(Marion Fourcade)
Já aqui por várias vezes salientei o nome de
Marion Fourcade como uma das perspetivas mais aliciantes sobre o papel dos
economistas na sociedade e o modo como o seu pensamento influencia a decisão
política. É uma área de trabalho até há bem pouco tempo insuficientemente
reconhecida, mas os tempos atuais, em que a má influência de algum pensamento
económico sobre o mal-estar de uma parte significativa da população
designadamente europeia nos obriga a pensar por que razão as más ideias não são
substituídas por ideias menos lesivas das condições de vida das pessoas e da
igualdade entre as mesmas.
Marion Fourcade, socióloga de formação,
reparte-se pela Universidade de Berkeley na Califórnia e pelo Max Planck Sciences PO Center em Paris e
por isso estamos a falar não de uma voz qualquer, mas de alguém que pode ser
considerado incontornável na sociologia do pensamento económico e os
economistas precisam e não imaginam quanto de alguém que os veja de fora, ou
seja, liberto das amarras internas da profissão e das suas próprias hierarquias
e dependências.
Fourcade, juntamente com dois investigadores
franceses, Etienne Ollion e Yann Algan, acaba de publicar (novembro passado) um
curioso artigo nos Max Po Discussion Papers sobre
a superioridade dos economistas no universo das ciências sociais. A investigação
de suporte é ampla e diversificada e combina não apenas análise de temas hoje
agrupados nos chamados estudos de bibliometria (análise do que se publica e em
que condições), mas também perceções alimentadas pelos economistas em relação a
si próprios.
A investigação parte dos argumentos tradicionalmente
reportados à “superioridade” científica da económica, baseada no rigor formal
de alguns dos seus métodos analíticos, na maior intensidade de utilização da
matemática.

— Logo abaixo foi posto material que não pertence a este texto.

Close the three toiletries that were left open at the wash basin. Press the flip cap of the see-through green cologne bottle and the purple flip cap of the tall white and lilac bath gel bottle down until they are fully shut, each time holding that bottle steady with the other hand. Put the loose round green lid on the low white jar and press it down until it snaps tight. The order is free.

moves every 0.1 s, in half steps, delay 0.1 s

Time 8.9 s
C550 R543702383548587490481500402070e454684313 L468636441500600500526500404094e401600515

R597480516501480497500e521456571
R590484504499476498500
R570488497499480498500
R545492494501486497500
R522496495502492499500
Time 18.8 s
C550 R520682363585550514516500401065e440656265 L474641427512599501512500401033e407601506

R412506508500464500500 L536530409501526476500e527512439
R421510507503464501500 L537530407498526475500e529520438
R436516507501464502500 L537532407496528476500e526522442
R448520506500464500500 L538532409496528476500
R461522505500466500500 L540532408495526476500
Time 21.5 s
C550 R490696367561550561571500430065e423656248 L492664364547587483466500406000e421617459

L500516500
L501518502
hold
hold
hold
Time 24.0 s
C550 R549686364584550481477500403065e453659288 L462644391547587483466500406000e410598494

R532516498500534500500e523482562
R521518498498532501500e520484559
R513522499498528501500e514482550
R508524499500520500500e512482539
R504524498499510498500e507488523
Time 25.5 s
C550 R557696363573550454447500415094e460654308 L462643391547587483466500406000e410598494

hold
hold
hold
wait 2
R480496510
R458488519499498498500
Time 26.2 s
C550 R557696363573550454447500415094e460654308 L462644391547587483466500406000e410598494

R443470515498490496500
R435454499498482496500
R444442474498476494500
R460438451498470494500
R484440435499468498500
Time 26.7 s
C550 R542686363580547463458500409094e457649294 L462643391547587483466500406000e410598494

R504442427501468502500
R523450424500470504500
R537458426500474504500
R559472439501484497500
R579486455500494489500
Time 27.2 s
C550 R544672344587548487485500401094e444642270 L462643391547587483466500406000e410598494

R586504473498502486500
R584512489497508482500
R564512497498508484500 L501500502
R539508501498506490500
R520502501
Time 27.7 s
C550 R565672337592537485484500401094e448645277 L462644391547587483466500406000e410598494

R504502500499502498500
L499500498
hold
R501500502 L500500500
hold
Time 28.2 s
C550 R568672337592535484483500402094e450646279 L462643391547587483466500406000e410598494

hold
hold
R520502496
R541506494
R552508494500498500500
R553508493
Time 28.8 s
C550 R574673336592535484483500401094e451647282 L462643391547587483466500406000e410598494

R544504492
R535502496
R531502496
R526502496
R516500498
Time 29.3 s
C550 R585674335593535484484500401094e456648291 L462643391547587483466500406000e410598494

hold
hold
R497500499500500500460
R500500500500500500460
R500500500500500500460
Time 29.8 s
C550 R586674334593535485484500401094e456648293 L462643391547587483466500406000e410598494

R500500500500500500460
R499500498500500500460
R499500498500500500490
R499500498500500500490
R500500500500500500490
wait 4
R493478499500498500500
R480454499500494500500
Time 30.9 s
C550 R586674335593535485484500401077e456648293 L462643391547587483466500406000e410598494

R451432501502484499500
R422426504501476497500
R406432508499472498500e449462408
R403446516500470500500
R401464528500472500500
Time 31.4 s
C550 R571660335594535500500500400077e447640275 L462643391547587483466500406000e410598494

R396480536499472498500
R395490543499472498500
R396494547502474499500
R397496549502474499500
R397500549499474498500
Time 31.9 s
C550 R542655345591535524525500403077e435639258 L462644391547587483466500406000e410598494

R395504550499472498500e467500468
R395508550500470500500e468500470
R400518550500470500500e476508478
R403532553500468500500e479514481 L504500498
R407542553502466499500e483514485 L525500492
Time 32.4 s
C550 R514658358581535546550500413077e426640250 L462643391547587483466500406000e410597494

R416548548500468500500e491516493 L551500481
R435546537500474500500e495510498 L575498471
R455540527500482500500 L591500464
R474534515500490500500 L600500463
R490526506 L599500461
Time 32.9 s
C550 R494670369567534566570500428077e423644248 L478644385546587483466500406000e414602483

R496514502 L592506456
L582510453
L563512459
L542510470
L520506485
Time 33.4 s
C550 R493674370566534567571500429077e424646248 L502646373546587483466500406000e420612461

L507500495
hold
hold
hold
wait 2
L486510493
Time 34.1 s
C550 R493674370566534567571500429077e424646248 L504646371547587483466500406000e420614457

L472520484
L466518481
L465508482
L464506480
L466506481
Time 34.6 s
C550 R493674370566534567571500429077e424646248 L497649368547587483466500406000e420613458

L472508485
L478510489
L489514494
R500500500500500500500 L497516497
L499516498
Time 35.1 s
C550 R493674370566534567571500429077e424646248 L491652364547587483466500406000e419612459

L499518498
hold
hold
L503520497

Mas os elementos de investigação são mais vastos e integram aspetos
de uma maior insularidade da economia face às restantes ciências sociais (a
economia cita-se mais a ela própria e entre si e a sua relação com as outras ciências
sociais é desigual, ou seja, cita menos e é mais citada por essas disciplinas).
Integram também a maior propensão dos economistas para serem melhor remunerados
e destaca o papel dos MBA e da financialização da investigação económica para
explicar o seu maior peso junto de decisores políticos e do poder.
O trabalho de Fourcade e dos seus colegas conclui
que, talvez paradoxalmente, a maior proeminência dos economistas, construída através
de razões que estão hoje muito para além da pretensa superioridade científica
da economia face às restantes ciências sociais, é hoje a fonte da sua maior vulnerabilidade.
Nas sociedades democráticas, o poder não democrático dos especialistas tenderá
sempre a ser olhado de lado e nem sempre os economistas se apresentam com a
humildade necessária.
A palavra humildade não é acidental. Fourcade
recupera o parágrafo final dos Essays of Persuasion (1932) de John
Maynard Keynes, como não podia deixar de ser:
“Mas, mais do que
tudo, não permitam que sobreestimemos a importância do problema económico ou
que sacrifiquemos às suas supostas necessidades outras matérias de maior e mais
permanente significado. Deve ser uma matéria para especialistas, como são os
dentistas. Se os economistas fossem capazes de gerir o pensamento acerca de si
próprios como se fossem pessoas humildes e competentes como os dentistas, isso
seria esplêndido”.
Keynes lá sabia como interpretar os seus pares.